Saturday, March 22, 2014

Journal: York Historian Volume 30

York Historian Volume 30 is fresh from the printers!  Bit of a shameless plug, as I have a paper in it, but here's the contents list:

Sylvia Hogarth - A Yorkshire 'bourse de marriage' (as per the cover above)
Sandra Garside-Neville - Trouble at t'mill: the varying fates of the windmills in the Evelyn Collection
Bill Fawcett - The 1948 Plan for York 
Jon Kenny - Investigating the Roman road from Eboracum towards Aldborough, near Hessay and Moor Monkton
Editor - Hugh Murray (1932-2013): A Bibliography
Rosemary Suthill  - Index to York Historian: Volumes 21-30

Copies of York Historian can be obtained from Publications Department, YAYAS, 26 Burtree Avenue, SKELTON, York YO30 1YT

Saturday, March 15, 2014

Thesis: An Analysis of Roman Ceramic Building Material from York and its Immediate Environs

Oh look what I found on the web, to my surprise:

An Analysis of Roman Ceramic Building Material from York and its Immediate Environs
McComish, Jane Mary (2012) An Analysis of Roman Ceramic Building Material from York and its Immediate Environs. MA by research thesis, University of York.
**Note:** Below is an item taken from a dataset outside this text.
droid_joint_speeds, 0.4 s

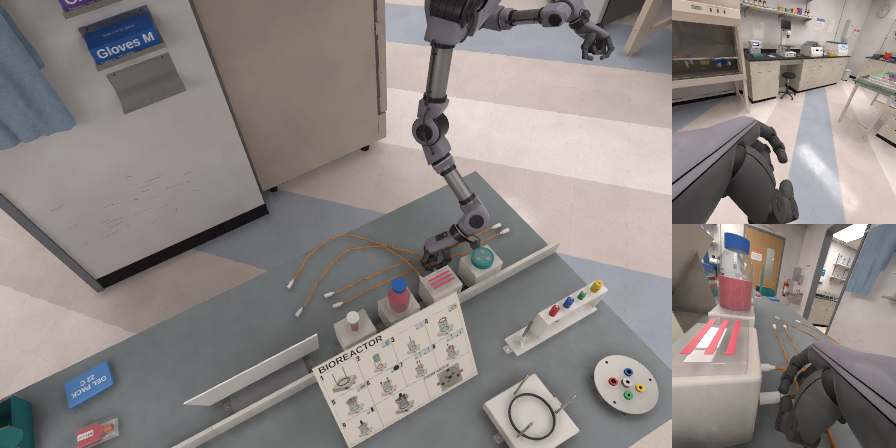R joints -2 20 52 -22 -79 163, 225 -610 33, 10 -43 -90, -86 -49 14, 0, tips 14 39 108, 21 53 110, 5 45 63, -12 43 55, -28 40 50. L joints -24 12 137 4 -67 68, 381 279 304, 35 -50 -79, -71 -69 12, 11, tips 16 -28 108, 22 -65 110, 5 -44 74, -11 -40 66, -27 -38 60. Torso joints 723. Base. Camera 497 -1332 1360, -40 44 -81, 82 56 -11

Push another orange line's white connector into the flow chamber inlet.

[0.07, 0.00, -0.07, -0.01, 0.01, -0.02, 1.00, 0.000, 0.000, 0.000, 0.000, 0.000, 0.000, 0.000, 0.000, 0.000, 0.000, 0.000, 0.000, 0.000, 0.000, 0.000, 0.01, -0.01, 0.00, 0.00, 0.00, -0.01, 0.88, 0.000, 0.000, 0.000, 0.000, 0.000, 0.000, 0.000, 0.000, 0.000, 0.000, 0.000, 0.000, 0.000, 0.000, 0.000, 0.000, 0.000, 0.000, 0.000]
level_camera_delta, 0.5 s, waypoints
This study comprises the analysis of 8.11 tonnes of Roman tile from York and its immediate hinterland. The tile was recovered from 215 archaeological investigations undertaken by York Archaeological Trust, together with the tile from excavations at Heslington East undertaken by the Department of Archaeology of the University of York. The tile was analysed in terms of the chronological and spatial variations present, the results being examined in relation to three widely debated research themes, namely the nature and speed of Romanization, the role of the Roman army, and the economic relationship of the town to its hinterland. Given that the use of tile was introduced to Britain by the Romans, and that it formed a key element of classical architecture, the speed of its adoption has been used to show that the process of Romanization occurred slowly in the York area, with many of the buildings outside the fortress reflecting state-sponsored building-campaigns, rather than the spontaneous growth of a Romanized town. Tile, in conjunction with Ebor Ware pottery, was produced by the military, primarily to supply its own needs, and the study has shown that the army were by far both the largest producers and consumers of tile in York, with 99 percent of tile stamps being military. Although a civilian tile industry must have existed in York, as a small number of civilian tile stamps are present, this industry clearly failed to develop on any scale, suggesting that there was insufficient demand for tile to support such an industry. The study is accompanied by appendices cataloguing each form of tile, the fabrics and fabric groups present, and the surface markings seen, together with details of the stratigraphic sequences for twenty-one representative sites selected for detailed chronological analysis.